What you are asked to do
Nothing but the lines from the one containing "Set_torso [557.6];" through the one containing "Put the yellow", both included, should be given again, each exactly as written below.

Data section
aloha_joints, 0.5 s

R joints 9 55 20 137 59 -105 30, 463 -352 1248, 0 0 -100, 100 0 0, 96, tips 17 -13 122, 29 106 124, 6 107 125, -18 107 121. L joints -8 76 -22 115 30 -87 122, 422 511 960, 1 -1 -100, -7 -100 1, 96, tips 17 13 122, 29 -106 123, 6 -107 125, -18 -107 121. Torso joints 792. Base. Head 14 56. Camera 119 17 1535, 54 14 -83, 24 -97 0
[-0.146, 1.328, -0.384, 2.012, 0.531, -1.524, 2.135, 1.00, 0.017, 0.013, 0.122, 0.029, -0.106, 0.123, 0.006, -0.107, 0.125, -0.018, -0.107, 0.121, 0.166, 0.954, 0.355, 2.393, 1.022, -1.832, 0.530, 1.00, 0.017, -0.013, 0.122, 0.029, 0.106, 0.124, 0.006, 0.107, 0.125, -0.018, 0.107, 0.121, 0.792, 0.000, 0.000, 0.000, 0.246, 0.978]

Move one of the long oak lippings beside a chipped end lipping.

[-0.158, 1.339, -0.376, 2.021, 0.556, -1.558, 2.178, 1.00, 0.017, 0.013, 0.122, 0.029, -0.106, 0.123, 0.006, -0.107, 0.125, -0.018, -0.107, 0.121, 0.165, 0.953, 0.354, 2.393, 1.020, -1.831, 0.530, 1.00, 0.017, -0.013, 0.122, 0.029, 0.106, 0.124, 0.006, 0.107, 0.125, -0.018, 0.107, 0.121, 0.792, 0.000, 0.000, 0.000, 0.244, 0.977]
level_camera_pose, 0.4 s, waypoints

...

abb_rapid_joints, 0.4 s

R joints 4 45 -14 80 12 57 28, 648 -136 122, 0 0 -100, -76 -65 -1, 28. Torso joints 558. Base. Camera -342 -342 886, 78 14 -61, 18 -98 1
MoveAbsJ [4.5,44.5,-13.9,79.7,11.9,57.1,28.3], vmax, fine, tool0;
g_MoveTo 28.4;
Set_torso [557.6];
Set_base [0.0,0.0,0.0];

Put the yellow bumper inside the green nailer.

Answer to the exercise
Set_torso [557.6];
Set_base [0.0,0.0,0.0];

Put the yellow bumper inside the green nailer.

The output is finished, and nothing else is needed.